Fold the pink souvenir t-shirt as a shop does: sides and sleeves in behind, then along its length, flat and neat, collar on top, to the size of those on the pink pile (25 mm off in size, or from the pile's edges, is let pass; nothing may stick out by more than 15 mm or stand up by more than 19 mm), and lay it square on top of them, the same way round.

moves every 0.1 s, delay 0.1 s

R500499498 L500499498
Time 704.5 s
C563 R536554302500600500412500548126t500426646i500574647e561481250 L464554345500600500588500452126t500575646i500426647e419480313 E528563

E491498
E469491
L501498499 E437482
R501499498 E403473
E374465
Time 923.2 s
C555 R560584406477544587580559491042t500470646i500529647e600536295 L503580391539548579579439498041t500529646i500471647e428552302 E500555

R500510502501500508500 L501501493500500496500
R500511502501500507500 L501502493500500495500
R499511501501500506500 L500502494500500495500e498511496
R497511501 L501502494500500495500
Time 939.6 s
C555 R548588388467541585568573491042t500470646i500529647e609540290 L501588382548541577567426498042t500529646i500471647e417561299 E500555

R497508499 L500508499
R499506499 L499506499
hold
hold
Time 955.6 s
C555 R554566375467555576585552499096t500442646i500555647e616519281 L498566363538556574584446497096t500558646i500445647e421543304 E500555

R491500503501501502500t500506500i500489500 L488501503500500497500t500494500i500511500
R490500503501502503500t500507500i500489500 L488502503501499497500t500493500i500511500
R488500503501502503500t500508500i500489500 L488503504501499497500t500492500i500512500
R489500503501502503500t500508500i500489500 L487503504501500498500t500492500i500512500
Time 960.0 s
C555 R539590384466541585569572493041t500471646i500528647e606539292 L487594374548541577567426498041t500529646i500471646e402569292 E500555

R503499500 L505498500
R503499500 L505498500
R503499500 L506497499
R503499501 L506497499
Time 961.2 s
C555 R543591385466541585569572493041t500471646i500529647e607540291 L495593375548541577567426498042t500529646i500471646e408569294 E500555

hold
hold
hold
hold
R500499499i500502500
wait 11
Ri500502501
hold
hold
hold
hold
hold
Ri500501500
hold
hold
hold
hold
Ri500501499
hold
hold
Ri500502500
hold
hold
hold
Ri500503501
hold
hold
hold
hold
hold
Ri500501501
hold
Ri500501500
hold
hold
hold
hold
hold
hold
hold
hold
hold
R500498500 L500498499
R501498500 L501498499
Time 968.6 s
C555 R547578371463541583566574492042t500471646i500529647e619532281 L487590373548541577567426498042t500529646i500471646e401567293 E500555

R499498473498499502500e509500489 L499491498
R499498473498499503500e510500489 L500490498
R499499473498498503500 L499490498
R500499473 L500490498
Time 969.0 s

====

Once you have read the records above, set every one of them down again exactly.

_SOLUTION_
Fold the pink souvenir t-shirt as a shop does: sides and sleeves in behind, then along its length, flat and neat, collar on top, to the size of those on the pink pile (25 mm off in size, or from the pile's edges, is let pass; nothing may stick out by more than 15 mm or stand up by more than 19 mm), and lay it square on top of them, the same way round.

moves every 0.1 s, delay 0.1 s

R500499498 L500499498
Time 704.5 s
C563 R536554302500600500412500548126t500426646i500574647e561481250 L464554345500600500588500452126t500575646i500426647e419480313 E528563

E491498
E469491
L501498499 E437482
R501499498 E403473
E374465
Time 923.2 s
C555 R560584406477544587580559491042t500470646i500529647e600536295 L503580391539548579579439498041t500529646i500471647e428552302 E500555

R500510502501500508500 L501501493500500496500
R500511502501500507500 L501502493500500495500
R499511501501500506500 L500502494500500495500e498511496
R497511501 L501502494500500495500
Time 939.6 s
C555 R548588388467541585568573491042t500470646i500529647e609540290 L501588382548541577567426498042t500529646i500471647e417561299 E500555

R497508499 L500508499
R499506499 L499506499
hold
hold
Time 955.6 s
C555 R554566375467555576585552499096t500442646i500555647e616519281 L498566363538556574584446497096t500558646i500445647e421543304 E500555

R491500503501501502500t500506500i500489500 L488501503500500497500t500494500i500511500
R490500503501502503500t500507500i500489500 L488502503501499497500t500493500i500511500
R488500503501502503500t500508500i500489500 L488503504501499497500t500492500i500512500
R489500503501502503500t500508500i500489500 L487503504501500498500t500492500i500512500
Time 960.0 s
C555 R539590384466541585569572493041t500471646i500528647e606539292 L487594374548541577567426498041t500529646i500471646e402569292 E500555

R503499500 L505498500
R503499500 L505498500
R503499500 L506497499
R503499501 L506497499
Time 961.2 s
C555 R543591385466541585569572493041t500471646i500529647e607540291 L495593375548541577567426498042t500529646i500471646e408569294 E500555

hold
hold
hold
hold
R500499499i500502500
wait 11
Ri500502501
hold
hold
hold
hold
hold
Ri500501500
hold
hold
hold
hold
Ri500501499
hold
hold
Ri500502500
hold
hold
hold
Ri500503501
hold
hold
hold
hold
hold
Ri500501501
hold
Ri500501500
hold
hold
hold
hold
hold
hold
hold
hold
hold
R500498500 L500498499
R501498500 L501498499
Time 968.6 s
C555 R547578371463541583566574492042t500471646i500529647e619532281 L487590373548541577567426498042t500529646i500471646e401567293 E500555

R499498473498499502500e509500489 L499491498
R499498473498499503500e510500489 L500490498
R499499473498498503500 L499490498
R500499473 L500490498
Time 969.0 s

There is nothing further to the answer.